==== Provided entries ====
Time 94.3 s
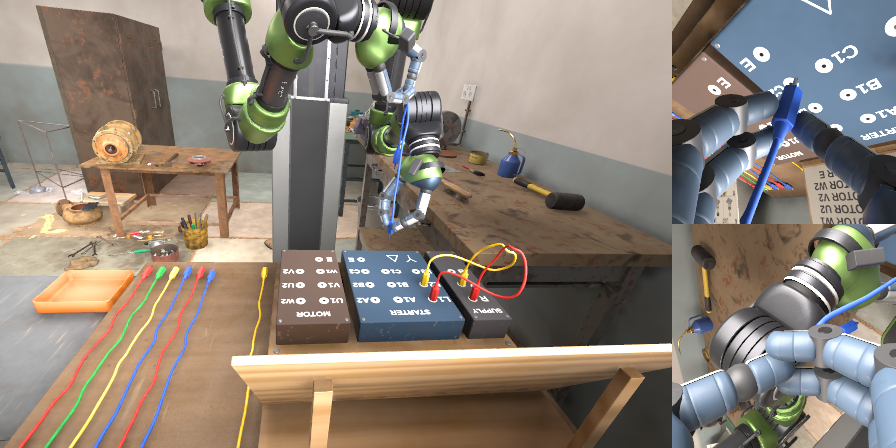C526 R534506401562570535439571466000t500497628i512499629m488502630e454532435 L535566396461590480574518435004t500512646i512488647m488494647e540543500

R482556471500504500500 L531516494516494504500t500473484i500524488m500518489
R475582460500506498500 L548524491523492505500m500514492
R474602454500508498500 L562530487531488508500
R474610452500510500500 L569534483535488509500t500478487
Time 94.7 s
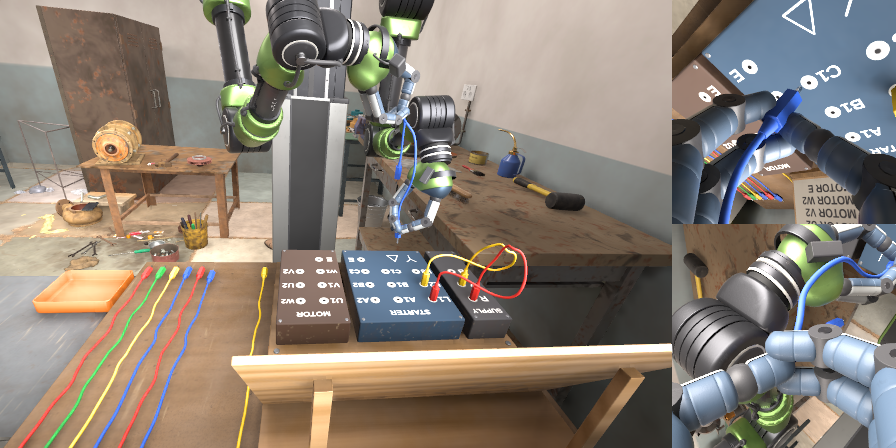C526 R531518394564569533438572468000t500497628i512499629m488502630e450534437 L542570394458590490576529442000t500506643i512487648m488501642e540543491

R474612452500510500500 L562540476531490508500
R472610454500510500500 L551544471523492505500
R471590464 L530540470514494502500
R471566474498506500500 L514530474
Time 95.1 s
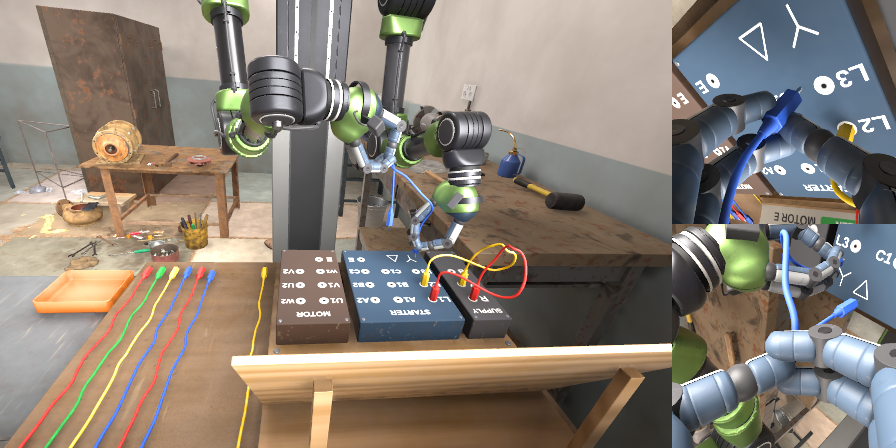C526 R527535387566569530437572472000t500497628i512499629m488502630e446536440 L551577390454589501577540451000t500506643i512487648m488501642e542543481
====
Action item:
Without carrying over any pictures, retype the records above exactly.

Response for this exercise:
Time 94.3 s
C526 R534506401562570535439571466000t500497628i512499629m488502630e454532435 L535566396461590480574518435004t500512646i512488647m488494647e540543500

R482556471500504500500 L531516494516494504500t500473484i500524488m500518489
R475582460500506498500 L548524491523492505500m500514492
R474602454500508498500 L562530487531488508500
R474610452500510500500 L569534483535488509500t500478487
Time 94.7 s
C526 R531518394564569533438572468000t500497628i512499629m488502630e450534437 L542570394458590490576529442000t500506643i512487648m488501642e540543491

R474612452500510500500 L562540476531490508500
R472610454500510500500 L551544471523492505500
R471590464 L530540470514494502500
R471566474498506500500 L514530474
Time 95.1 s
C526 R527535387566569530437572472000t500497628i512499629m488502630e446536440 L551577390454589501577540451000t500506643i512487648m488501642e542543481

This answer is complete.